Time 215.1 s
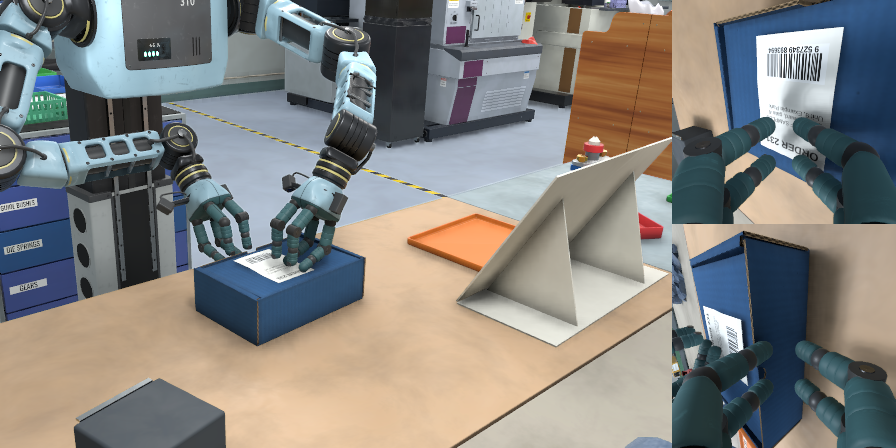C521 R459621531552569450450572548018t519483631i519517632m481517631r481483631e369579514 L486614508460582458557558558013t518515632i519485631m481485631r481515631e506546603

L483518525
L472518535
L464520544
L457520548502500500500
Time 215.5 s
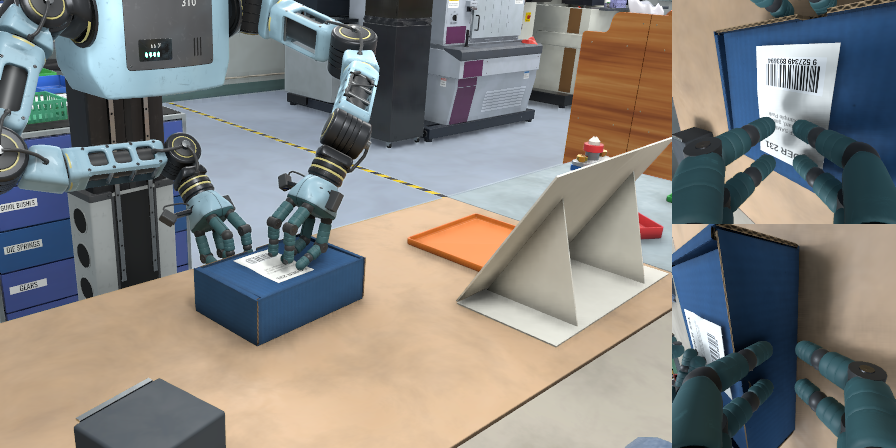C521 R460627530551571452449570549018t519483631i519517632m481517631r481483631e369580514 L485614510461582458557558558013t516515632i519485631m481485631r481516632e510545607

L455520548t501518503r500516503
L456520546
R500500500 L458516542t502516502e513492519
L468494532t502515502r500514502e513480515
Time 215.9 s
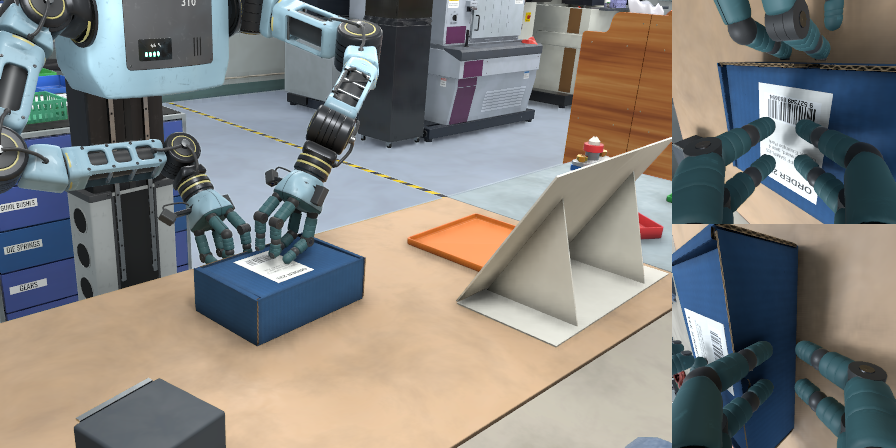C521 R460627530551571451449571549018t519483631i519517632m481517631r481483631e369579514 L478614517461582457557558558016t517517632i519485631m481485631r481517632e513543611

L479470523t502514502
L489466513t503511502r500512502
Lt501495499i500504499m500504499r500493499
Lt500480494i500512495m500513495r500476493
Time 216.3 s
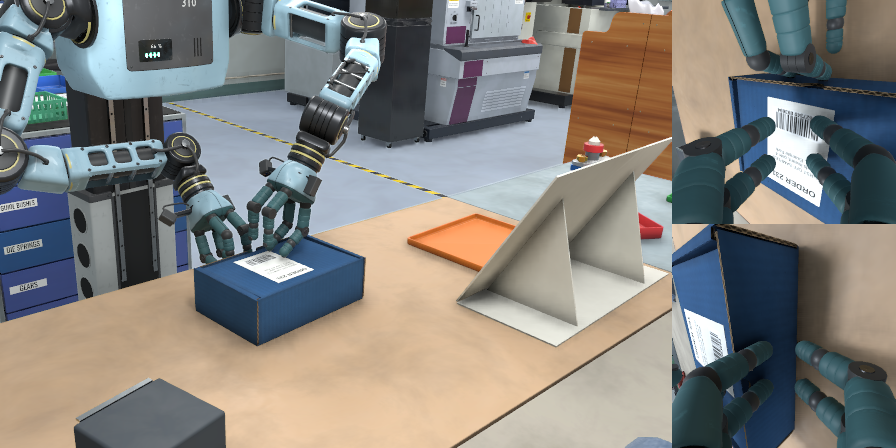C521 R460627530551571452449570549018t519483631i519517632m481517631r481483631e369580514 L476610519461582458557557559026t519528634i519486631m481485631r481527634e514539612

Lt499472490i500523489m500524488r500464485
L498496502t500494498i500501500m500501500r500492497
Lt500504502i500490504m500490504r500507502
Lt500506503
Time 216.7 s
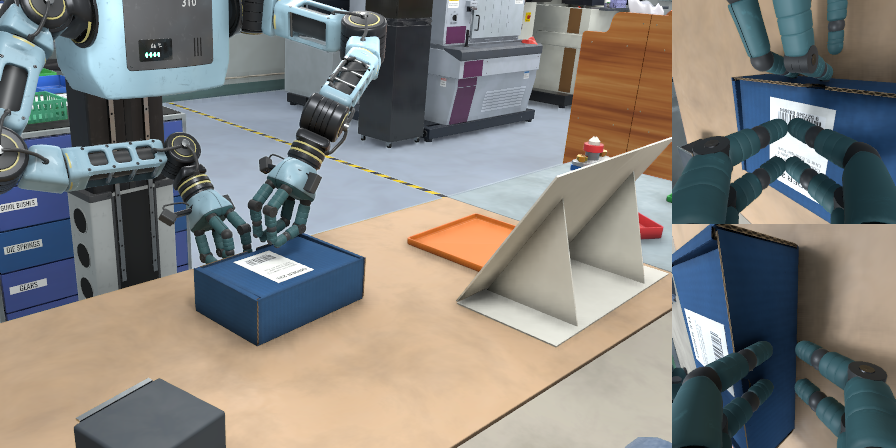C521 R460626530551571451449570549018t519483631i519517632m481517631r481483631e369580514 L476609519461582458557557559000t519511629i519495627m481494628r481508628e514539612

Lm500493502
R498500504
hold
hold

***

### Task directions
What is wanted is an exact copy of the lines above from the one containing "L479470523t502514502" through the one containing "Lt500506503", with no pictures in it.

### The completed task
L479470523t502514502
L489466513t503511502r500512502
Lt501495499i500504499m500504499r500493499
Lt500480494i500512495m500513495r500476493
Time 216.3 s
C521 R460627530551571452449570549018t519483631i519517632m481517631r481483631e369580514 L476610519461582458557557559026t519528634i519486631m481485631r481527634e514539612

Lt499472490i500523489m500524488r500464485
L498496502t500494498i500501500m500501500r500492497
Lt500504502i500490504m500490504r500507502
Lt500506503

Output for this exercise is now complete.